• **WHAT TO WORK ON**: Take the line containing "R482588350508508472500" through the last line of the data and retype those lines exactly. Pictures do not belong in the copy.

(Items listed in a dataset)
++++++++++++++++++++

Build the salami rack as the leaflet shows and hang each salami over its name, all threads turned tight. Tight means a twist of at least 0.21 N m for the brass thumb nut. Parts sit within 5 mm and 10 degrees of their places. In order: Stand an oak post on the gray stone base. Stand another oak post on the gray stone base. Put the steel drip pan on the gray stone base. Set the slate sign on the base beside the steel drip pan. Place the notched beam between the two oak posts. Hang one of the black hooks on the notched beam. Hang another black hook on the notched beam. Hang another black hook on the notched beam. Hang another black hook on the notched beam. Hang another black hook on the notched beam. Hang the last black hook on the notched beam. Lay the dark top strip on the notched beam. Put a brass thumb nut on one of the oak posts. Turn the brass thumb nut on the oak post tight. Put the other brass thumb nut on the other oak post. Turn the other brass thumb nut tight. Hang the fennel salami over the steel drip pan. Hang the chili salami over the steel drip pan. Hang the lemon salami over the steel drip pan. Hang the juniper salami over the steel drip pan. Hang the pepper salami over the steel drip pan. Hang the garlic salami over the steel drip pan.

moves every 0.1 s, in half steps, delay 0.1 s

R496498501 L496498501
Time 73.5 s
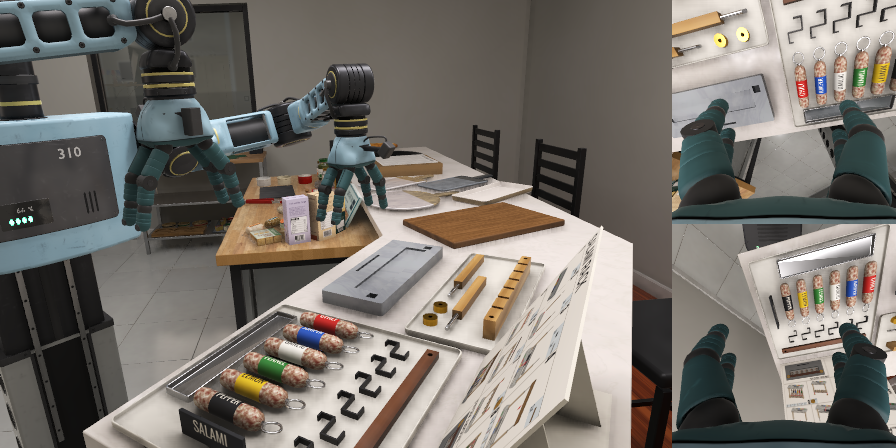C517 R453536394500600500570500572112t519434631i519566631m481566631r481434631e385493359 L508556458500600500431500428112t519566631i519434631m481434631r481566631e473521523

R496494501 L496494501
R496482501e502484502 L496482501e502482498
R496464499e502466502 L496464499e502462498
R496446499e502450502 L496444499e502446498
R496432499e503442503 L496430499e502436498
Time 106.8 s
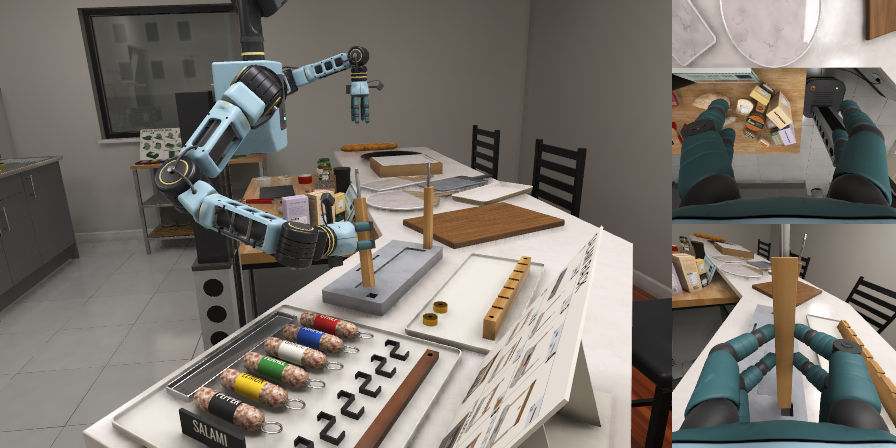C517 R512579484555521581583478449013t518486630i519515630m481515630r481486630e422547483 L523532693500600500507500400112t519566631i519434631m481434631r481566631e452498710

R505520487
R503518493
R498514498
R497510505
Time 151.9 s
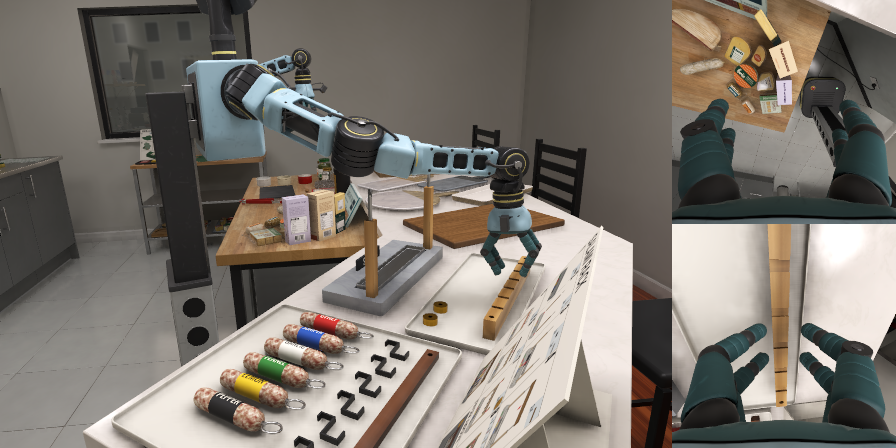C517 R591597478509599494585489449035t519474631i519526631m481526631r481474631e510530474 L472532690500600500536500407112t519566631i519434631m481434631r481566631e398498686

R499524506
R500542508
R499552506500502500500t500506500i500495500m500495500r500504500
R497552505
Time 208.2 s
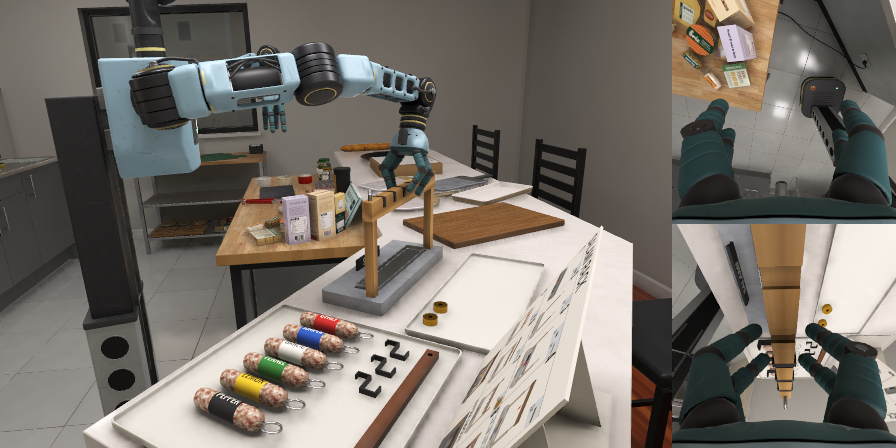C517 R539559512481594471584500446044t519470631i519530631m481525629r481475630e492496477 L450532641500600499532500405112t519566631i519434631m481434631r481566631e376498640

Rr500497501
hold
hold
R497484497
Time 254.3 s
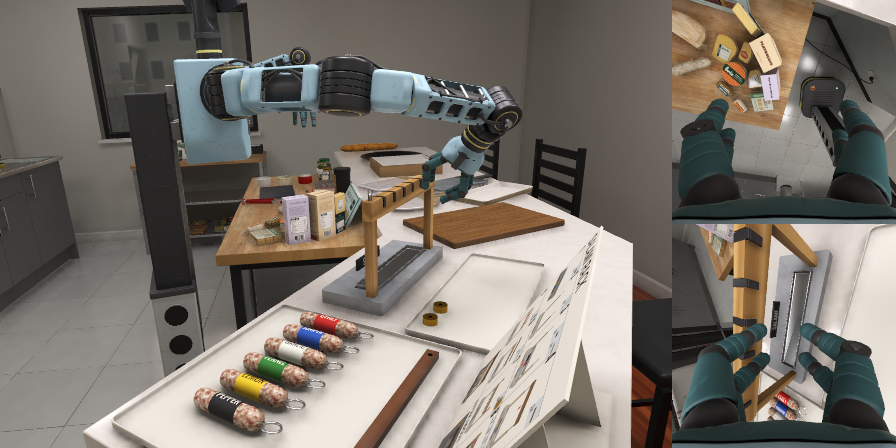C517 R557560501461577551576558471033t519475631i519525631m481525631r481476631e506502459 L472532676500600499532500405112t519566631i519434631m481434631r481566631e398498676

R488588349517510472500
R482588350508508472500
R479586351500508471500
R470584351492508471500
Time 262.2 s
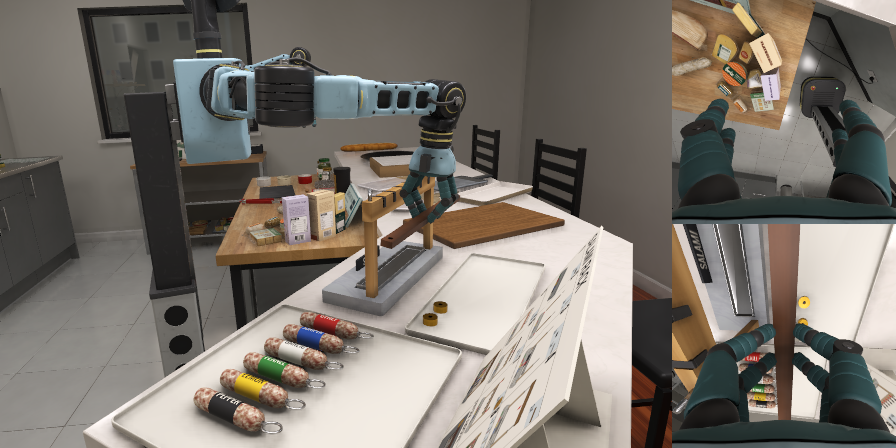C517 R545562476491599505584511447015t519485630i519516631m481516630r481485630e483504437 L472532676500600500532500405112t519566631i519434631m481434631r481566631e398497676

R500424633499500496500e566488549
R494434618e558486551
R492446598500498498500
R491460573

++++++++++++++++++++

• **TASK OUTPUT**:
R482588350508508472500
R479586351500508471500
R470584351492508471500
Time 262.2 s
C517 R545562476491599505584511447015t519485630i519516631m481516630r481485630e483504437 L472532676500600500532500405112t519566631i519434631m481434631r481566631e398497676

R500424633499500496500e566488549
R494434618e558486551
R492446598500498498500
R491460573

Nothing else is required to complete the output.